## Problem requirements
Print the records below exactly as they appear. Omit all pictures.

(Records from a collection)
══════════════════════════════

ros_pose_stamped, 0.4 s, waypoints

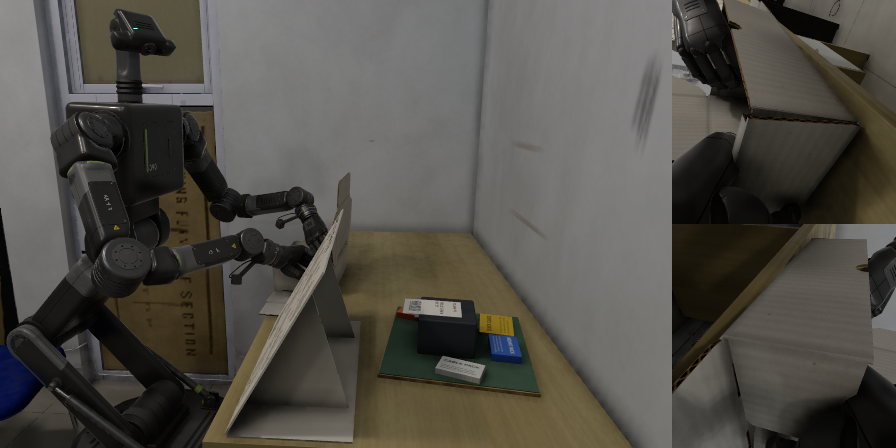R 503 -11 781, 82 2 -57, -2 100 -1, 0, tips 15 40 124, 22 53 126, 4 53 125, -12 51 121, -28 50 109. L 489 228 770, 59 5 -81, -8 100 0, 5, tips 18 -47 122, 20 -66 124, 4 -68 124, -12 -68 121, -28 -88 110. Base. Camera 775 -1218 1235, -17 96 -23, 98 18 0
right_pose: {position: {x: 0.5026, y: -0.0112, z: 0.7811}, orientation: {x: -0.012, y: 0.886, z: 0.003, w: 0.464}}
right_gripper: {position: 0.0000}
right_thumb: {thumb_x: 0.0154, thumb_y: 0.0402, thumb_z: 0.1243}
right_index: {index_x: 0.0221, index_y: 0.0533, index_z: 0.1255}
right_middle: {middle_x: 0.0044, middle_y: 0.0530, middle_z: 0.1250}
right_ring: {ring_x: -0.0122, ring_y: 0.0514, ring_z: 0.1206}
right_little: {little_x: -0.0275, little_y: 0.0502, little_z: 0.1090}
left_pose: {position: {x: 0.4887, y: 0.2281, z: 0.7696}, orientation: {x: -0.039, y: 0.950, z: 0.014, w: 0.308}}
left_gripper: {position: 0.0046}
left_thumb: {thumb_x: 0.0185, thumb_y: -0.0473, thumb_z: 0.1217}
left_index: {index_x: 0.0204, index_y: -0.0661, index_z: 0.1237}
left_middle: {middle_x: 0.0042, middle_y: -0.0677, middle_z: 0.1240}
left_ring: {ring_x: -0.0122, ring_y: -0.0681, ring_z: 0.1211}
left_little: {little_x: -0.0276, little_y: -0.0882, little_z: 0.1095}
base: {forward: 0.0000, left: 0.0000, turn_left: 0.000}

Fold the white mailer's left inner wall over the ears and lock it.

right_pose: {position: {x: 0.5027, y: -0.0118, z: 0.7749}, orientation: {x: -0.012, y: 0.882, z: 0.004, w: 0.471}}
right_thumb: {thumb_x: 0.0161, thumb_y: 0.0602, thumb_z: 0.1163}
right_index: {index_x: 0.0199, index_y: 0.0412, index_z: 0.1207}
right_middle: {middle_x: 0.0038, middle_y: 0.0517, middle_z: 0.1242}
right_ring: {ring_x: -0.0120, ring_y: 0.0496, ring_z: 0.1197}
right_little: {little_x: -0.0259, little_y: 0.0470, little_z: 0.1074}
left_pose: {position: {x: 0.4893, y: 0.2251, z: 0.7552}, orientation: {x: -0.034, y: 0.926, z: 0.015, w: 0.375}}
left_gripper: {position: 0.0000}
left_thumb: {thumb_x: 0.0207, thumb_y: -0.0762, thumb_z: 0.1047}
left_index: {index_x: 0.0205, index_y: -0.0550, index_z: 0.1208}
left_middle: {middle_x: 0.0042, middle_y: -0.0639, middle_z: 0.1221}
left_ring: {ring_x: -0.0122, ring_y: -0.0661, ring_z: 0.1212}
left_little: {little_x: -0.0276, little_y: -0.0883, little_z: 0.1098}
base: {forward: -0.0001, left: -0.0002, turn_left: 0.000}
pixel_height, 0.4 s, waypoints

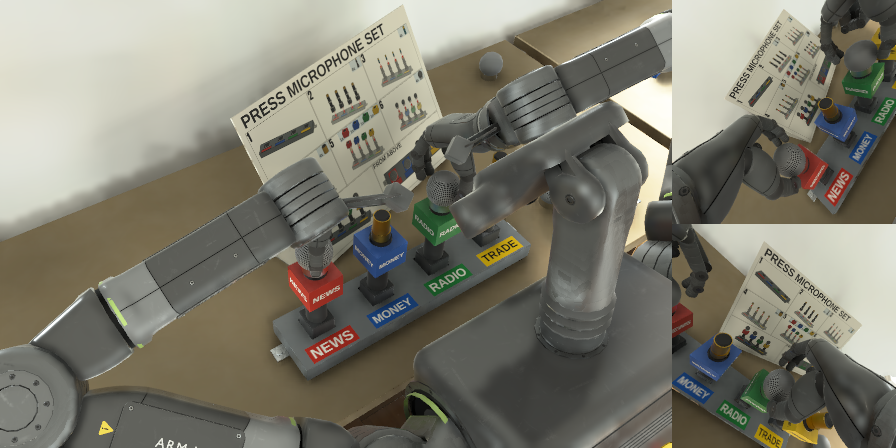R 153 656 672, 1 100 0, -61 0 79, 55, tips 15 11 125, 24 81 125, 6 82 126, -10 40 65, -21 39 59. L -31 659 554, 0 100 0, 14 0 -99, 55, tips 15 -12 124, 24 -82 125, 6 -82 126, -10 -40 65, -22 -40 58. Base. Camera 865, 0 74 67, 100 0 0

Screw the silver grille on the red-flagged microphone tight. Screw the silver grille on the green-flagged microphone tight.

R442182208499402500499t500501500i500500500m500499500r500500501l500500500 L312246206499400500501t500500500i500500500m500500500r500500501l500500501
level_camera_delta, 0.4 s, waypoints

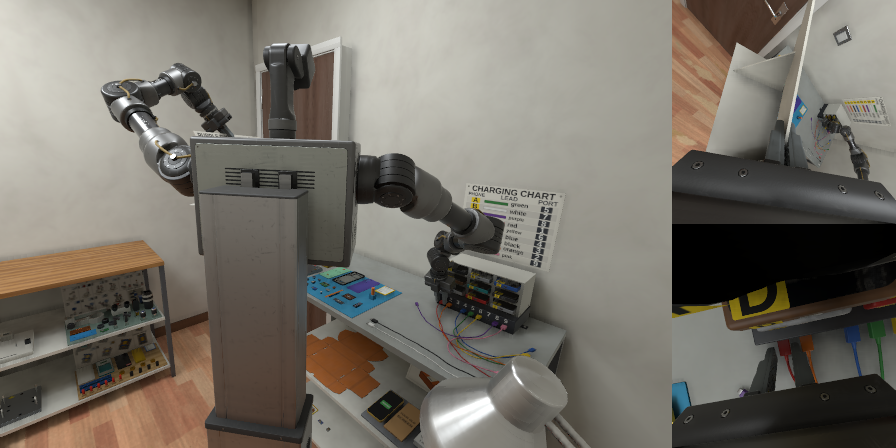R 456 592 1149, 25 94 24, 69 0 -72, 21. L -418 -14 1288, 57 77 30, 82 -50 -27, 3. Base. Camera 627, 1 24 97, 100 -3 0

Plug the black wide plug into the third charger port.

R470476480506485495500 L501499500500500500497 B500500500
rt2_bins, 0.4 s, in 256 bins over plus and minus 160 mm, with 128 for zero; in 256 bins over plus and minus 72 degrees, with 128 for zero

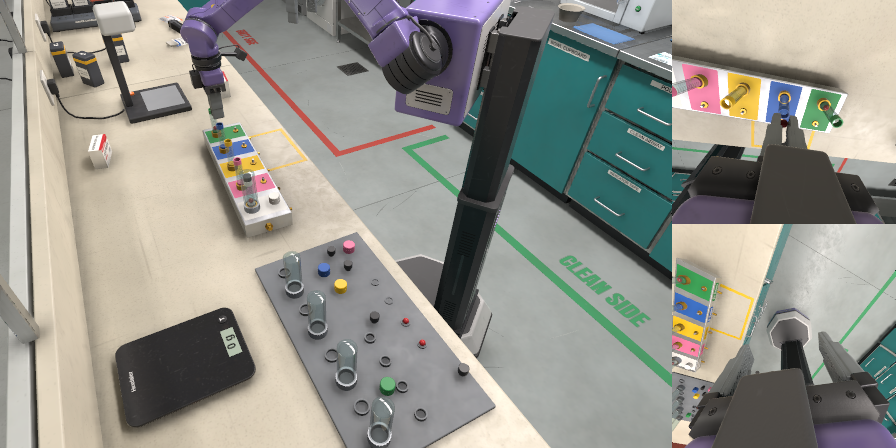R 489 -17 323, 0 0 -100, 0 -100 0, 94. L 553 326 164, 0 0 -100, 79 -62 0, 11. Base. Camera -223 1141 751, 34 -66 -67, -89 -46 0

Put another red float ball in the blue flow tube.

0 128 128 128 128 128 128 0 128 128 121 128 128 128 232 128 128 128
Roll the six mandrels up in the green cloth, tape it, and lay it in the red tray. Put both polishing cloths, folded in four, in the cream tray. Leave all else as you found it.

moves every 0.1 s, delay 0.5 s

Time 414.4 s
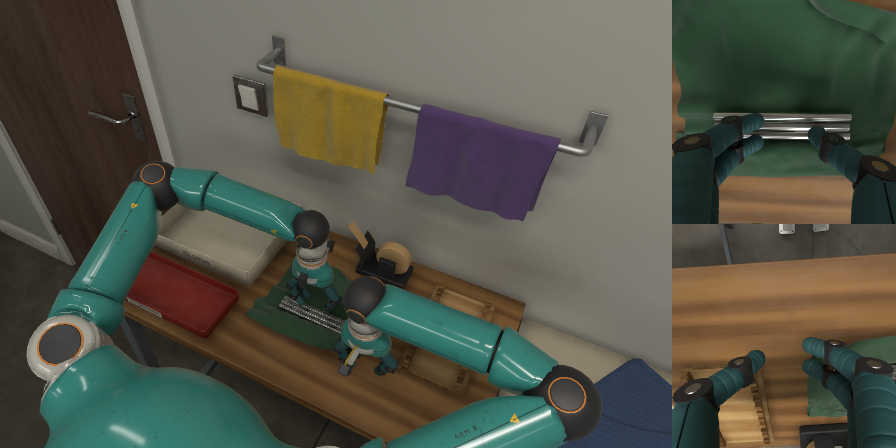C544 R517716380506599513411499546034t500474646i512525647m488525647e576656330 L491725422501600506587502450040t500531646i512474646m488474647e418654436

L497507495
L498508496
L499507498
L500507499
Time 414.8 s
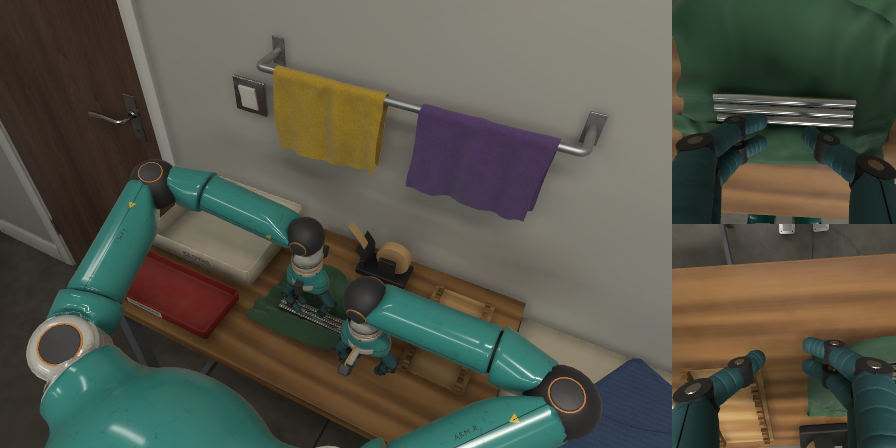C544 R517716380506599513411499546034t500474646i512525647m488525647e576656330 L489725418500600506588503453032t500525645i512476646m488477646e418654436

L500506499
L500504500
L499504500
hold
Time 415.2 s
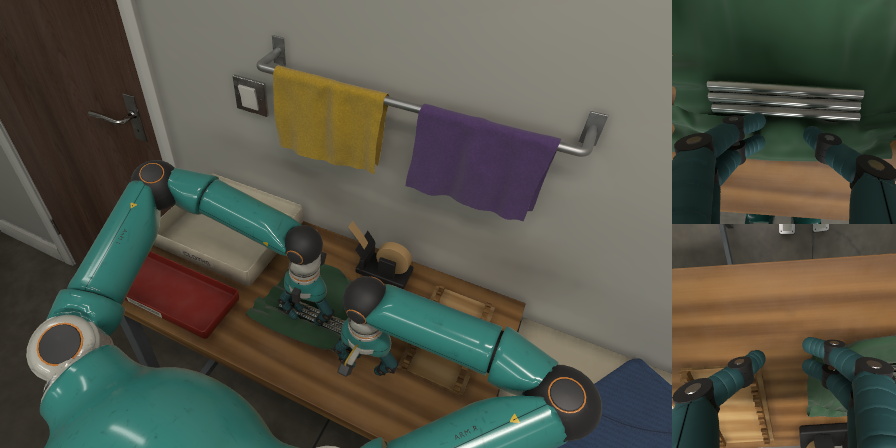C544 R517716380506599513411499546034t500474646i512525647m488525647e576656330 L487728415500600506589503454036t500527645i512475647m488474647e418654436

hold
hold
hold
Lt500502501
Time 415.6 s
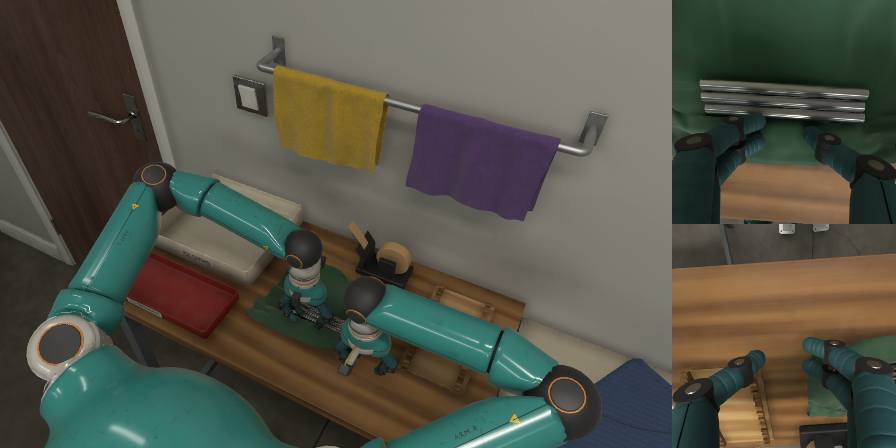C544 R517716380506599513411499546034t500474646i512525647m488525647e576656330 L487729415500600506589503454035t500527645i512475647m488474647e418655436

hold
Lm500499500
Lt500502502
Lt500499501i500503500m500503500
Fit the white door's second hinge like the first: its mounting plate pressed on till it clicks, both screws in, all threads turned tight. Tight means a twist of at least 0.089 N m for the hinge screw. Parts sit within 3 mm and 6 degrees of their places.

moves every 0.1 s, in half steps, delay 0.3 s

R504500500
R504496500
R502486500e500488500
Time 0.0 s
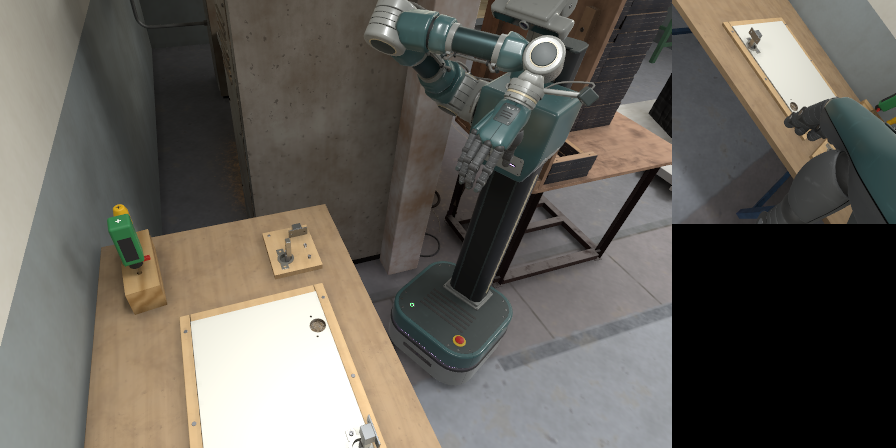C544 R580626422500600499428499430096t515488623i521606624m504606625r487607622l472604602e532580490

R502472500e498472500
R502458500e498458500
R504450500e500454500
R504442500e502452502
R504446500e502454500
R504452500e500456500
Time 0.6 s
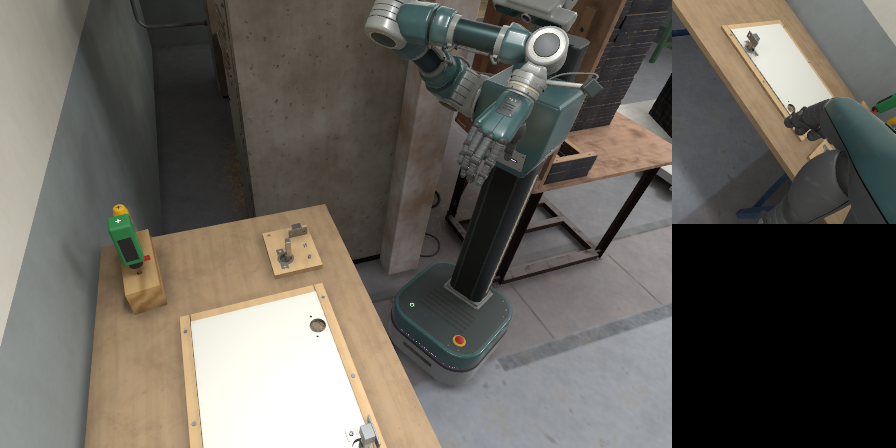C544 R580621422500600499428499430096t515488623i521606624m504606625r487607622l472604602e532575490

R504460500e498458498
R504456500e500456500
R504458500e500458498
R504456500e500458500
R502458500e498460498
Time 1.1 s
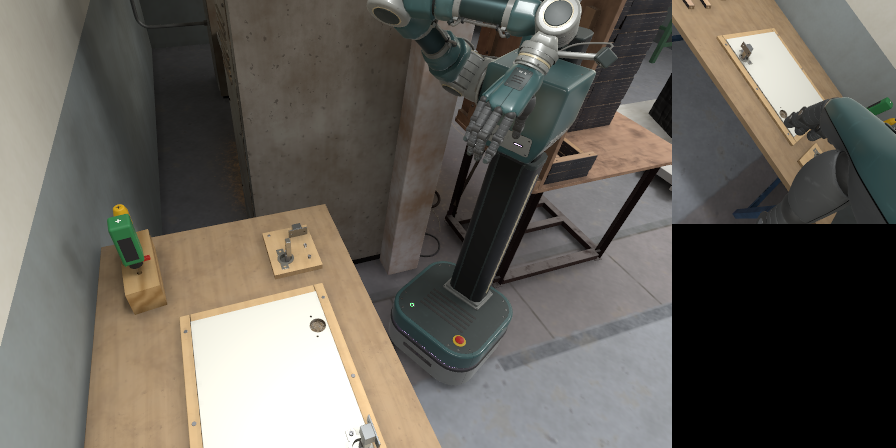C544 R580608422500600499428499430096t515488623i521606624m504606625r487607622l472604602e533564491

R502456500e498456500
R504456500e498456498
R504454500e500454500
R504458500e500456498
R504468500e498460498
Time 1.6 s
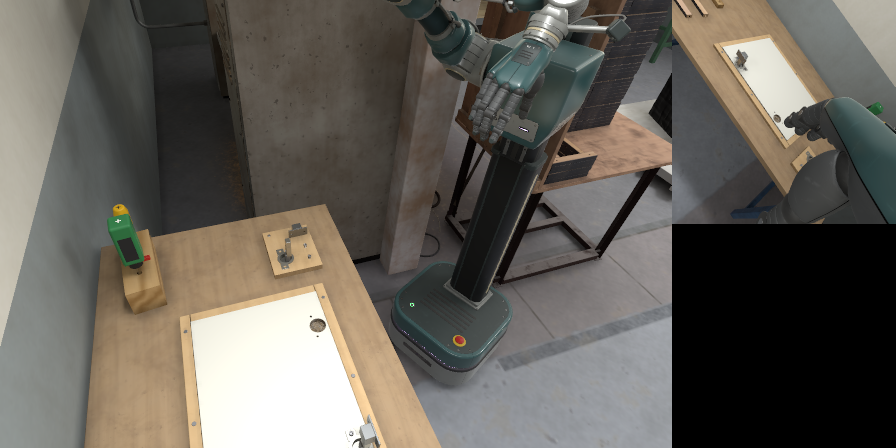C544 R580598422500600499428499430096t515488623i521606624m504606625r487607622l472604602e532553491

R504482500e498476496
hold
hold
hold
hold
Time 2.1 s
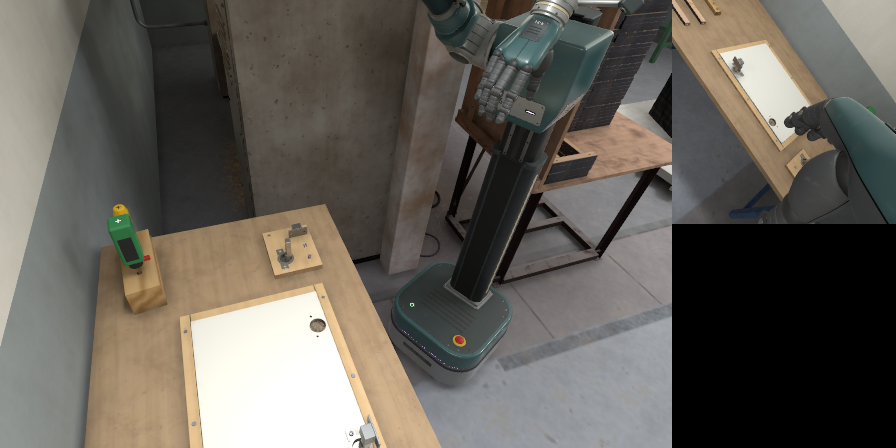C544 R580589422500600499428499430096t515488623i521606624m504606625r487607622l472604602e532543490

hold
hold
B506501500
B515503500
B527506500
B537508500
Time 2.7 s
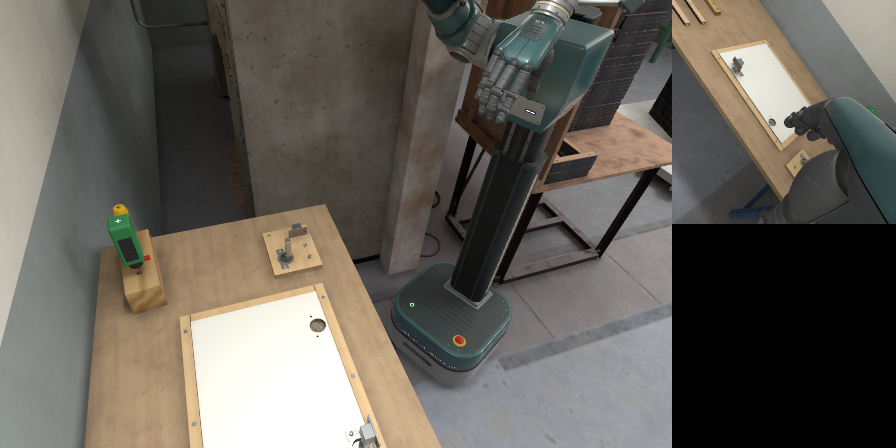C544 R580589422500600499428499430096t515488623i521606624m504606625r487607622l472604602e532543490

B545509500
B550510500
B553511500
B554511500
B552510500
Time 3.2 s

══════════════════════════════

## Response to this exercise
ros_pose_stamped, 0.4 s, waypoints

R 503 -11 781, 82 2 -57, -2 100 -1, 0, tips 15 40 124, 22 53 126, 4 53 125, -12 51 121, -28 50 109. L 489 228 770, 59 5 -81, -8 100 0, 5, tips 18 -47 122, 20 -66 124, 4 -68 124, -12 -68 121, -28 -88 110. Base. Camera 775 -1218 1235, -17 96 -23, 98 18 0
right_pose: {position: {x: 0.5026, y: -0.0112, z: 0.7811}, orientation: {x: -0.012, y: 0.886, z: 0.003, w: 0.464}}
right_gripper: {position: 0.0000}
right_thumb: {thumb_x: 0.0154, thumb_y: 0.0402, thumb_z: 0.1243}
right_index: {index_x: 0.0221, index_y: 0.0533, index_z: 0.1255}
right_middle: {middle_x: 0.0044, middle_y: 0.0530, middle_z: 0.1250}
right_ring: {ring_x: -0.0122, ring_y: 0.0514, ring_z: 0.1206}
right_little: {little_x: -0.0275, little_y: 0.0502, little_z: 0.1090}
left_pose: {position: {x: 0.4887, y: 0.2281, z: 0.7696}, orientation: {x: -0.039, y: 0.950, z: 0.014, w: 0.308}}
left_gripper: {position: 0.0046}
left_thumb: {thumb_x: 0.0185, thumb_y: -0.0473, thumb_z: 0.1217}
left_index: {index_x: 0.0204, index_y: -0.0661, index_z: 0.1237}
left_middle: {middle_x: 0.0042, middle_y: -0.0677, middle_z: 0.1240}
left_ring: {ring_x: -0.0122, ring_y: -0.0681, ring_z: 0.1211}
left_little: {little_x: -0.0276, little_y: -0.0882, little_z: 0.1095}
base: {forward: 0.0000, left: 0.0000, turn_left: 0.000}

Fold the white mailer's left inner wall over the ears and lock it.

right_pose: {position: {x: 0.5027, y: -0.0118, z: 0.7749}, orientation: {x: -0.012, y: 0.882, z: 0.004, w: 0.471}}
right_thumb: {thumb_x: 0.0161, thumb_y: 0.0602, thumb_z: 0.1163}
right_index: {index_x: 0.0199, index_y: 0.0412, index_z: 0.1207}
right_middle: {middle_x: 0.0038, middle_y: 0.0517, middle_z: 0.1242}
right_ring: {ring_x: -0.0120, ring_y: 0.0496, ring_z: 0.1197}
right_little: {little_x: -0.0259, little_y: 0.0470, little_z: 0.1074}
left_pose: {position: {x: 0.4893, y: 0.2251, z: 0.7552}, orientation: {x: -0.034, y: 0.926, z: 0.015, w: 0.375}}
left_gripper: {position: 0.0000}
left_thumb: {thumb_x: 0.0207, thumb_y: -0.0762, thumb_z: 0.1047}
left_index: {index_x: 0.0205, index_y: -0.0550, index_z: 0.1208}
left_middle: {middle_x: 0.0042, middle_y: -0.0639, middle_z: 0.1221}
left_ring: {ring_x: -0.0122, ring_y: -0.0661, ring_z: 0.1212}
left_little: {little_x: -0.0276, little_y: -0.0883, little_z: 0.1098}
base: {forward: -0.0001, left: -0.0002, turn_left: 0.000}
pixel_height, 0.4 s, waypoints

R 153 656 672, 1 100 0, -61 0 79, 55, tips 15 11 125, 24 81 125, 6 82 126, -10 40 65, -21 39 59. L -31 659 554, 0 100 0, 14 0 -99, 55, tips 15 -12 124, 24 -82 125, 6 -82 126, -10 -40 65, -22 -40 58. Base. Camera 865, 0 74 67, 100 0 0

Screw the silver grille on the red-flagged microphone tight. Screw the silver grille on the green-flagged microphone tight.

R442182208499402500499t500501500i500500500m500499500r500500501l500500500 L312246206499400500501t500500500i500500500m500500500r500500501l500500501
level_camera_delta, 0.4 s, waypoints

R 456 592 1149, 25 94 24, 69 0 -72, 21. L -418 -14 1288, 57 77 30, 82 -50 -27, 3. Base. Camera 627, 1 24 97, 100 -3 0

Plug the black wide plug into the third charger port.

R470476480506485495500 L501499500500500500497 B500500500
rt2_bins, 0.4 s, in 256 bins over plus and minus 160 mm, with 128 for zero; in 256 bins over plus and minus 72 degrees, with 128 for zero

R 489 -17 323, 0 0 -100, 0 -100 0, 94. L 553 326 164, 0 0 -100, 79 -62 0, 11. Base. Camera -223 1141 751, 34 -66 -67, -89 -46 0

Put another red float ball in the blue flow tube.

0 128 128 128 128 128 128 0 128 128 121 128 128 128 232 128 128 128
Roll the six mandrels up in the green cloth, tape it, and lay it in the red tray. Put both polishing cloths, folded in four, in the cream tray. Leave all else as you found it.

moves every 0.1 s, delay 0.5 s

Time 414.4 s
C544 R517716380506599513411499546034t500474646i512525647m488525647e576656330 L491725422501600506587502450040t500531646i512474646m488474647e418654436

L497507495
L498508496
L499507498
L500507499
Time 414.8 s
C544 R517716380506599513411499546034t500474646i512525647m488525647e576656330 L489725418500600506588503453032t500525645i512476646m488477646e418654436

L500506499
L500504500
L499504500
hold
Time 415.2 s
C544 R517716380506599513411499546034t500474646i512525647m488525647e576656330 L487728415500600506589503454036t500527645i512475647m488474647e418654436

hold
hold
hold
Lt500502501
Time 415.6 s
C544 R517716380506599513411499546034t500474646i512525647m488525647e576656330 L487729415500600506589503454035t500527645i512475647m488474647e418655436

hold
Lm500499500
Lt500502502
Lt500499501i500503500m500503500
Fit the white door's second hinge like the first: its mounting plate pressed on till it clicks, both screws in, all threads turned tight. Tight means a twist of at least 0.089 N m for the hinge screw. Parts sit within 3 mm and 6 degrees of their places.

moves every 0.1 s, in half steps, delay 0.3 s

R504500500
R504496500
R502486500e500488500
Time 0.0 s
C544 R580626422500600499428499430096t515488623i521606624m504606625r487607622l472604602e532580490

R502472500e498472500
R502458500e498458500
R504450500e500454500
R504442500e502452502
R504446500e502454500
R504452500e500456500
Time 0.6 s
C544 R580621422500600499428499430096t515488623i521606624m504606625r487607622l472604602e532575490

R504460500e498458498
R504456500e500456500
R504458500e500458498
R504456500e500458500
R502458500e498460498
Time 1.1 s
C544 R580608422500600499428499430096t515488623i521606624m504606625r487607622l472604602e533564491

R502456500e498456500
R504456500e498456498
R504454500e500454500
R504458500e500456498
R504468500e498460498
Time 1.6 s
C544 R580598422500600499428499430096t515488623i521606624m504606625r487607622l472604602e532553491

R504482500e498476496
hold
hold
hold
hold
Time 2.1 s
C544 R580589422500600499428499430096t515488623i521606624m504606625r487607622l472604602e532543490

hold
hold
B506501500
B515503500
B527506500
B537508500
Time 2.7 s
C544 R580589422500600499428499430096t515488623i521606624m504606625r487607622l472604602e532543490

B545509500
B550510500
B553511500
B554511500
B552510500
Time 3.2 s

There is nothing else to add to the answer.